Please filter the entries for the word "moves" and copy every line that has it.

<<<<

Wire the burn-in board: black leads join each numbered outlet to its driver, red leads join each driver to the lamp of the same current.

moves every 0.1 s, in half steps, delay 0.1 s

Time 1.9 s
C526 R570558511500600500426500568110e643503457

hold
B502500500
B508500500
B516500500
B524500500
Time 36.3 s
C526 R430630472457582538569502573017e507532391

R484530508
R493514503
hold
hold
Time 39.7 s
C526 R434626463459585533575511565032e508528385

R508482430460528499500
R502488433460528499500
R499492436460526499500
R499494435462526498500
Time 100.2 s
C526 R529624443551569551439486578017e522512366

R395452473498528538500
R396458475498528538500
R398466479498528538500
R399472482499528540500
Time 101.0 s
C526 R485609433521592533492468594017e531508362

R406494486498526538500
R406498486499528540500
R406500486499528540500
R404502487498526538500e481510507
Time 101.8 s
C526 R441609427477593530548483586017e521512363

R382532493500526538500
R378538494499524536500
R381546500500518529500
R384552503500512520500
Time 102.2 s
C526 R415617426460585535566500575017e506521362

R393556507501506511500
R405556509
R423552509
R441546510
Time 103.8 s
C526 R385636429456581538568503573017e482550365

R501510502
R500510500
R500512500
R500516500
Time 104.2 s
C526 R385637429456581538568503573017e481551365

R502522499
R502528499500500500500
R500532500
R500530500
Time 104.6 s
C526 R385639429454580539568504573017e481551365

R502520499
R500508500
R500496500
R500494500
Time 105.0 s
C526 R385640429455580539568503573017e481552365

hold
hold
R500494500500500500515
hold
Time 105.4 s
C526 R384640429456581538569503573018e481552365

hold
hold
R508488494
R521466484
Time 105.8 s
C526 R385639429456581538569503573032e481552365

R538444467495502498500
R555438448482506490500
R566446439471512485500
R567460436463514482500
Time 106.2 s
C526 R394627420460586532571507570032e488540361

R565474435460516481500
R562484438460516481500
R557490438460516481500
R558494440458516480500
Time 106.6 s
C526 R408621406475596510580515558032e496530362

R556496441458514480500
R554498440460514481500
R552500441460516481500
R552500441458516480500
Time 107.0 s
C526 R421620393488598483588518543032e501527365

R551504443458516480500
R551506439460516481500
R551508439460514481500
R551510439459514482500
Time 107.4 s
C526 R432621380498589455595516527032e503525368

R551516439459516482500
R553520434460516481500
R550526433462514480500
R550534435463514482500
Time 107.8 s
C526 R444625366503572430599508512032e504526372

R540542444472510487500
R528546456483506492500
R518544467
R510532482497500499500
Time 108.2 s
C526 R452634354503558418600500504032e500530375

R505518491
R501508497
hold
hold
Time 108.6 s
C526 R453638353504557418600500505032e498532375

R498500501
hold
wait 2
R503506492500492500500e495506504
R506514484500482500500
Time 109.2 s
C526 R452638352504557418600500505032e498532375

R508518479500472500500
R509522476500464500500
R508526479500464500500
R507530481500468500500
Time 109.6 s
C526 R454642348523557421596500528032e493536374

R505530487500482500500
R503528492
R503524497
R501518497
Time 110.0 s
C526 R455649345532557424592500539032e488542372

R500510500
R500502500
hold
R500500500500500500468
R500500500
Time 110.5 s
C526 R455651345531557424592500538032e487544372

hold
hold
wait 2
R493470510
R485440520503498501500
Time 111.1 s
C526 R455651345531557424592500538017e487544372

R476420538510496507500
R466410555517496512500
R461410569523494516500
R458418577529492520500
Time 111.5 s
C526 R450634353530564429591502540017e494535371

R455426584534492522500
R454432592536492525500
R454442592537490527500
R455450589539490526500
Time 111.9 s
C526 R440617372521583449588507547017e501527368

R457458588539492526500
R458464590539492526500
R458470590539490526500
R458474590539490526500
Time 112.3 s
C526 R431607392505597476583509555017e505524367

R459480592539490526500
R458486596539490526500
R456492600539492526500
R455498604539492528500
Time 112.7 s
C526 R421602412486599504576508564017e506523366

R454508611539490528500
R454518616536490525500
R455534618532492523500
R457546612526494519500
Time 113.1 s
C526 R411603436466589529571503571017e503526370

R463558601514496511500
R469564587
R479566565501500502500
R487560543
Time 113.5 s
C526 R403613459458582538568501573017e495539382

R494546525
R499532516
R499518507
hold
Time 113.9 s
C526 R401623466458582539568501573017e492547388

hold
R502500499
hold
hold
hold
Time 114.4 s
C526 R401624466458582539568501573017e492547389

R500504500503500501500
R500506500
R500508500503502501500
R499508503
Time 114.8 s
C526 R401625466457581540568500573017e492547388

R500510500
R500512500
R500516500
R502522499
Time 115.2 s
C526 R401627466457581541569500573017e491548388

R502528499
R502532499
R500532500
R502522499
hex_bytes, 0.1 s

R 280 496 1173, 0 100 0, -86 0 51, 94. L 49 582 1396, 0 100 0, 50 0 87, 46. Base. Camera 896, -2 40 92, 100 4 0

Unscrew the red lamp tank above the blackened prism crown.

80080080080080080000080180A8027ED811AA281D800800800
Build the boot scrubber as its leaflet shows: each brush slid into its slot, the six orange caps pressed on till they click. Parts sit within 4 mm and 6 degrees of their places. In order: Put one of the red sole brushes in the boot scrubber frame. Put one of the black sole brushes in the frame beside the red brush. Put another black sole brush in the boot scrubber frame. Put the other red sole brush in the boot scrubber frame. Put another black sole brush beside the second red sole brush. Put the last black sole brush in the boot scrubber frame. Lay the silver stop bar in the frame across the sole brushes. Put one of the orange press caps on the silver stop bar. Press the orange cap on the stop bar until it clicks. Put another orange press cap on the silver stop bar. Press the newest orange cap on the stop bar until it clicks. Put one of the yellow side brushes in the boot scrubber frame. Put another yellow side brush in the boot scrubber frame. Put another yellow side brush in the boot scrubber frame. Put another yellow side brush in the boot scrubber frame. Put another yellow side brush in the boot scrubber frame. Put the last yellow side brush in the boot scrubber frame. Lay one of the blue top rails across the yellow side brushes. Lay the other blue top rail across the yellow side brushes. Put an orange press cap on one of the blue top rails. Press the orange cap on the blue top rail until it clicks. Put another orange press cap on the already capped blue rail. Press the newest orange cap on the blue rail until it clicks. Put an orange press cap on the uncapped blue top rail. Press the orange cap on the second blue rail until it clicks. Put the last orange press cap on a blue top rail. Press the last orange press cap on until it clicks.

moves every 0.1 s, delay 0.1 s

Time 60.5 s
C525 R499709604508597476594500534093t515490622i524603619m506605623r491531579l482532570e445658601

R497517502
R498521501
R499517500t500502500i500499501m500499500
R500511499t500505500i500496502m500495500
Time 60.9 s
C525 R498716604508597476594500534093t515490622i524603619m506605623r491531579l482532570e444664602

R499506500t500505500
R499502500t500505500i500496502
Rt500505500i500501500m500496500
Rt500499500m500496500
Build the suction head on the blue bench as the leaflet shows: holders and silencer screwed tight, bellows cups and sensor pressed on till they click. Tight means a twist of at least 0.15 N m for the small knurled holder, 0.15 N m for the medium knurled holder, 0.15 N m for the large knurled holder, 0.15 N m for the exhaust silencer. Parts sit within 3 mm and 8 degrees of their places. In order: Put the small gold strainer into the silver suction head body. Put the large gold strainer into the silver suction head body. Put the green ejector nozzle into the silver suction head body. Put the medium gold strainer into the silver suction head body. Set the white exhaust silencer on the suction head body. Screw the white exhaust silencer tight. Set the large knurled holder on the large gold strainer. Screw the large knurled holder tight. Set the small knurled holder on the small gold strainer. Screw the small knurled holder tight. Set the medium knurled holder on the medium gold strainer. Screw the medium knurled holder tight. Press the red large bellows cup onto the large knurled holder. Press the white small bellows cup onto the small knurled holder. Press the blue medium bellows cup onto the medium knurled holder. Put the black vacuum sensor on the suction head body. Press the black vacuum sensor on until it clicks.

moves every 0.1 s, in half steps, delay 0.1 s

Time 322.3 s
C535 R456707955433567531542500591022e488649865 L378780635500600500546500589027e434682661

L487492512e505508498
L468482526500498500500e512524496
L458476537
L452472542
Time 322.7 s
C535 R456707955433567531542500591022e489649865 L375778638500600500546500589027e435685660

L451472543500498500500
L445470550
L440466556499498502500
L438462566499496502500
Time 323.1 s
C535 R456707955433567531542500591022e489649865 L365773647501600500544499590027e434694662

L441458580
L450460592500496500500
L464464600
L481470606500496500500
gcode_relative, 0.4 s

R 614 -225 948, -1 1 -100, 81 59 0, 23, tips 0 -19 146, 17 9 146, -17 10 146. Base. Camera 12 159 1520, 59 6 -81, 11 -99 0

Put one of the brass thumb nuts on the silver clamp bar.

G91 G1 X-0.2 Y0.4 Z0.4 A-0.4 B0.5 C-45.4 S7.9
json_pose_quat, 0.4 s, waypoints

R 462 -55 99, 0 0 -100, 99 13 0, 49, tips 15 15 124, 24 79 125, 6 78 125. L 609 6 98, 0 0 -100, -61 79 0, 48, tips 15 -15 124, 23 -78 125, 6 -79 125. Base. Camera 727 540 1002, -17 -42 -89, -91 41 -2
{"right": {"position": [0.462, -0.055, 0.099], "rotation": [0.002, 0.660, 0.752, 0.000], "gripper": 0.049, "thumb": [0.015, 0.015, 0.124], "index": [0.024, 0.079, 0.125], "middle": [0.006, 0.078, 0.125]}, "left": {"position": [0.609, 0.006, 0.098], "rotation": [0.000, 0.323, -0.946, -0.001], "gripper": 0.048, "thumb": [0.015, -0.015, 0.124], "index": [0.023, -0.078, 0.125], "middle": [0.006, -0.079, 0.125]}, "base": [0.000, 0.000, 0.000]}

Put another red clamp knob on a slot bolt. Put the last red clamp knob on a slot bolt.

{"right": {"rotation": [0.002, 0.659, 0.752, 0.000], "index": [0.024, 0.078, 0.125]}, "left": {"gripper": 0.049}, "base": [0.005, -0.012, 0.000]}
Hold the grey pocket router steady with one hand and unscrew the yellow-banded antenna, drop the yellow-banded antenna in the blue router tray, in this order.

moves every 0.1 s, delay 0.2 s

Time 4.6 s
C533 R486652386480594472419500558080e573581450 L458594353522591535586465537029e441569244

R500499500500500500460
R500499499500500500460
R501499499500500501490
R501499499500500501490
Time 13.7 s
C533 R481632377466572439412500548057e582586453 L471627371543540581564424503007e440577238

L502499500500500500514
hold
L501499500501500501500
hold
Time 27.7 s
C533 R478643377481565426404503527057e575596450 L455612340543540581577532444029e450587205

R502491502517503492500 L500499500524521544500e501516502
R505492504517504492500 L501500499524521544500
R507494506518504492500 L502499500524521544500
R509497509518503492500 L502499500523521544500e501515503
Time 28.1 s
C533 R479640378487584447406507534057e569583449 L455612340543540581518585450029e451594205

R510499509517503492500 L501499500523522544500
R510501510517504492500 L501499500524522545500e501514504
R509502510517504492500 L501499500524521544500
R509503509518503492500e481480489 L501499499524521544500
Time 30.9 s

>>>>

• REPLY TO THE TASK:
moves every 0.1 s, in half steps, delay 0.1 s
moves every 0.1 s, delay 0.1 s
moves every 0.1 s, in half steps, delay 0.1 s
moves every 0.1 s, delay 0.2 s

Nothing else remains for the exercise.